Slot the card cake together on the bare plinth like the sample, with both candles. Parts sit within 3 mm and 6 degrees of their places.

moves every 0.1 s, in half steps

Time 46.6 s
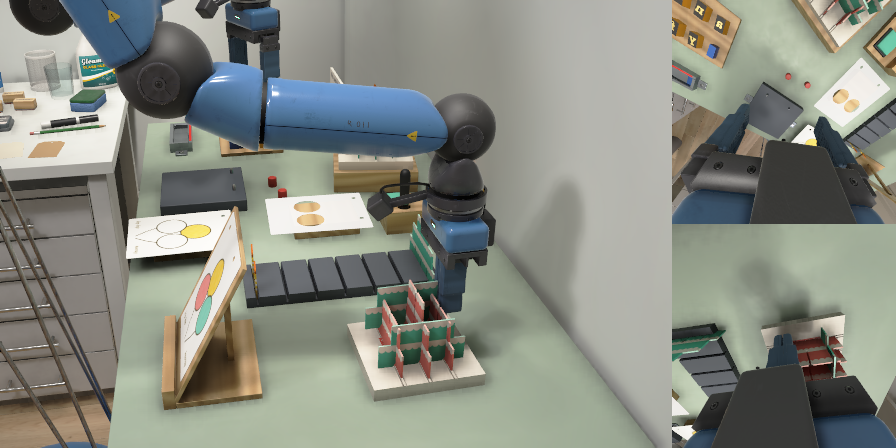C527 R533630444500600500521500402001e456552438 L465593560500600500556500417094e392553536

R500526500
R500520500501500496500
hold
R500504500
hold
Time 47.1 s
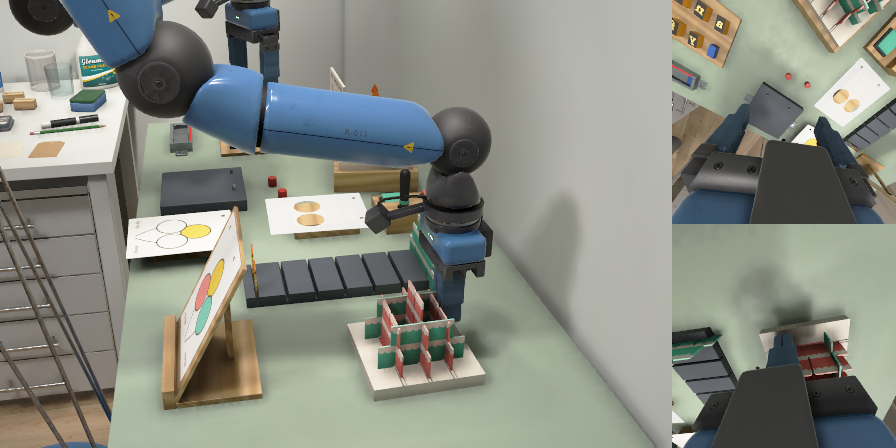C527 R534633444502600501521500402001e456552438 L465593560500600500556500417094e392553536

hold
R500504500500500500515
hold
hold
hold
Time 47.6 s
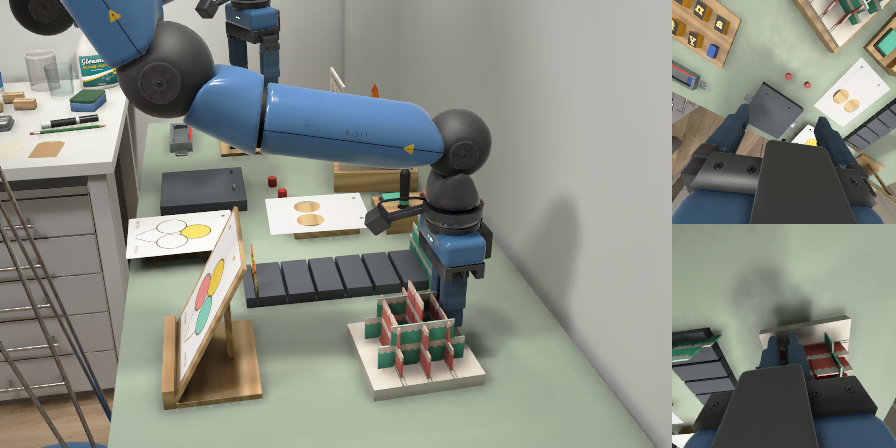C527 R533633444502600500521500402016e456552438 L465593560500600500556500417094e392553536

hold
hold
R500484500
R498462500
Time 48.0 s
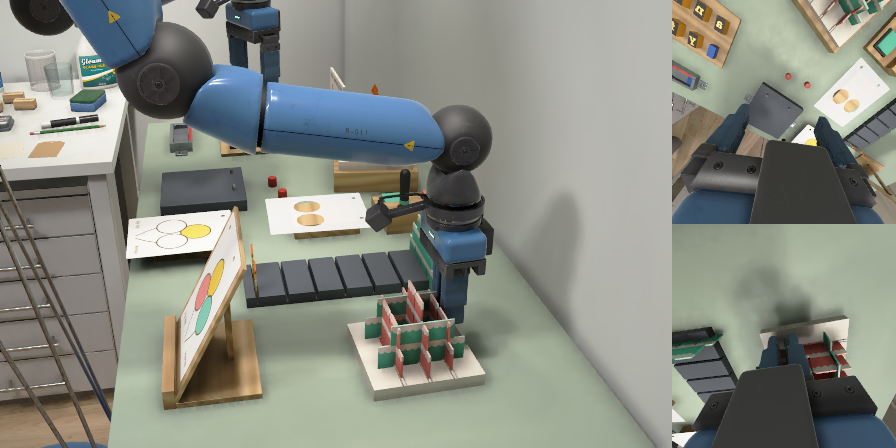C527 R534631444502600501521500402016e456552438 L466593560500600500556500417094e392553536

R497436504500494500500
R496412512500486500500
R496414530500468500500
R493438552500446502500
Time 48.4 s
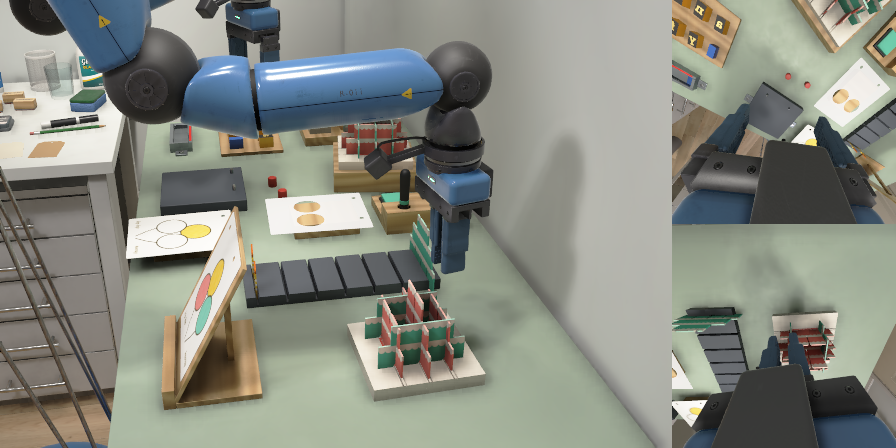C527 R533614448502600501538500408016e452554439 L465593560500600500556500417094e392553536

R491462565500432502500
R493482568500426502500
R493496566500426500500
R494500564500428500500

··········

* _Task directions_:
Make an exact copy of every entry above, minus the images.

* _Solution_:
Slot the card cake together on the bare plinth like the sample, with both candles. Parts sit within 3 mm and 6 degrees of their places.

moves every 0.1 s, in half steps

Time 46.6 s
C527 R533630444500600500521500402001e456552438 L465593560500600500556500417094e392553536

R500526500
R500520500501500496500
hold
R500504500
hold
Time 47.1 s
C527 R534633444502600501521500402001e456552438 L465593560500600500556500417094e392553536

hold
R500504500500500500515
hold
hold
hold
Time 47.6 s
C527 R533633444502600500521500402016e456552438 L465593560500600500556500417094e392553536

hold
hold
R500484500
R498462500
Time 48.0 s
C527 R534631444502600501521500402016e456552438 L466593560500600500556500417094e392553536

R497436504500494500500
R496412512500486500500
R496414530500468500500
R493438552500446502500
Time 48.4 s
C527 R533614448502600501538500408016e452554439 L465593560500600500556500417094e392553536

R491462565500432502500
R493482568500426502500
R493496566500426500500
R494500564500428500500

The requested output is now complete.